Politica fragile, Libia e umanità a pezzi. Un gran Paese e troppi nani
Era noto da tempo che la partita libica fosse estremamente difficile e che fossero molto limitate le possibilità di riuscire a organizzare il prossimo 24 dicembre le tanto auspicate elezioni politiche. Ma il saperlo non attenua il senso di un ennesimo fallimento nel rimettere in sesto i cocci di quel Paese, incapace di uscire dal caos che favorisce lo strapotere delle milizie, le ambizioni personali e il proliferare dei traffici illeciti. Fra tutti quello di esseri umani, intrappolati fra le condizioni spaventose in cui si trovano nei campi e i pericoli dell’affrontare la rotta del Mediterraneo centrale; la «più pericolosa al mondo» ricorda l’Organizzazione internazionale per le Migrazioni, come dimostra la nuova, terribile strage dello scorso fine settimana, nella quale sarebbero morte in mare più di 160 persone.
Le ragioni di questa nuova impasse, con un rinvio delle elezioni a data ancora da stabilirsi, sono molteplici e di diversa natura. A livello più immediato, era chiara la fragilità di un percorso politico che aveva sì evitato, lo scorso anno, una pericolosa escalation militare regionale, ma che non aveva saputo risolvere i grandi snodi che minacciavano questo cammino. Il governo provvisorio era e rimane molto debole: da un lato le manovre del generale Haftar, il quale mantiene un’ambiguità di fondo e che non sembra aver completamente rinunciato alle sue ambizioni di potere – le stesse che hanno contribuito a far precipitare la Libia nell’anarchia. Dall’altro lo strapotere delle milizie (alcune delle quali di matrice islamista) che a parole sostengono il processo politico e il governo di transizione, ma che nei fatti rifiutano ogni reale assoggettamento a un potere civile, che limiterebbe la loro indipendenza e i guadagni derivanti dai mille loschi traffici e attività criminali in cui sono coinvolte. Lo si è visto nei giorni scorsi con le loro minacce contro il governo transitorio, che voleva sostituire il generale Abdel Marwan, comandante del distretto militare di Tripoli e potente "signore della guerra" legato ad alcune delle milizie più forti.
Non ha poi favorito l’emergere di candidature profondamente divisive e polarizzanti, prima fra tutte quella di Saif al-Islam, figlio del defunto dittatore Gheddafi, che hanno provocato un profluvio di ricorsi per escludere o re-includere questo o quel nome. Il tutto mentre si accumulavano i ritardi sui meccanismi legali e organizzativi del processo elettorale. Problemi che erano del resto evidenti, alla luce delle disastrose condizioni politiche, di sicurezza e amministrative in cui versava (e versa) il Paese.

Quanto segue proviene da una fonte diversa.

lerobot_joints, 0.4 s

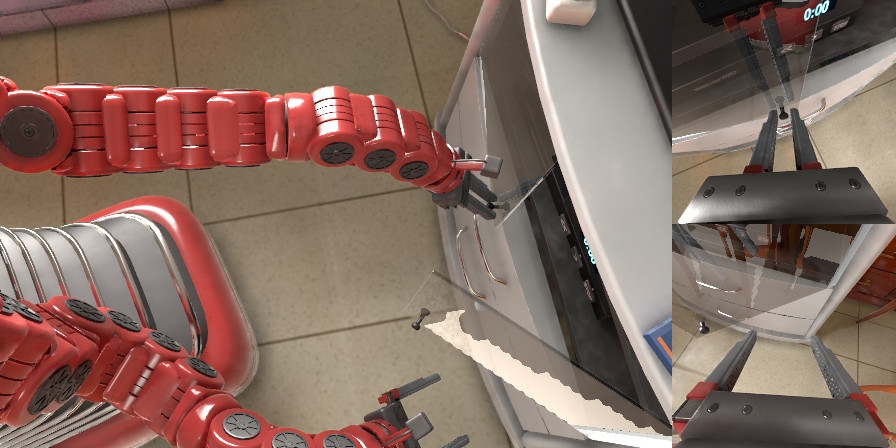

La comunità internazionale si è illusa di potere organizzare un processo elettorale per riunificare una Libia profondamente lacerata, priva di istituzioni politiche affidabili, preda di fazioni rivali e milizie intoccabili. Il tutto senza riuscire a creare un consenso internazionale forte e credibile per spingere gli attori locali ad accettare questo processo. Le Nazioni Unite hanno continuato – come fanno da anni – a lavorare a un accordo politico che venisse 'legalizzato' il prima possibile da elezioni politiche generali, senza tuttavia predisporre un quadro di sicurezza minimamente credibile, come dimostrato dalle continue dimissioni degli inviati speciali dell’Onu. Ora tocca all’americana Stephanie Williams, che non sembra tuttavia avere a sua disposizione strumenti più incisivi rispetto ai suoi tanti predecessori.
Ci si trova così intrappolati in un duplice, opposto rischio: da un lato, cercare di riprogrammare le elezioni al più presto, a inizio 2022, può esacerbare le tensioni e portare al definitivo collasso del fragile accordo politico. Dall’altro, un loro rinvio sine die non può che rappresentare una nuova sconfitta per i tentativi della comunità internazionale, favorendo chi – dentro e fuori la Libia – ritiene che la soluzione passi per la via militare e non già per un ben calibrato compromesso politico.
La verità è che senza un serio coinvolgimento dei principali attori regionali e internazionali – per primi gli Stati Uniti, da sempre molto distratti su tutto ciò che accade in Libia – e senza un mandato chiaro alle Nazioni Unite, la situazione in Libia difficilmente potrà stabilizzarsi. E il Paese resterà prigioniero di nani politici e morali armati sino ai denti e pagati da questa o quella potenza per contribuire a disegni smozzicati e cinici. Non è solo un problema geopolitico: in questa situazione, a pagare il prezzo più alto sono i comuni cittadini e le persone in transito, profughi e migranti in cerca di un futuro migliore, trasformati in ostaggi, schiavi e vittime predestinate.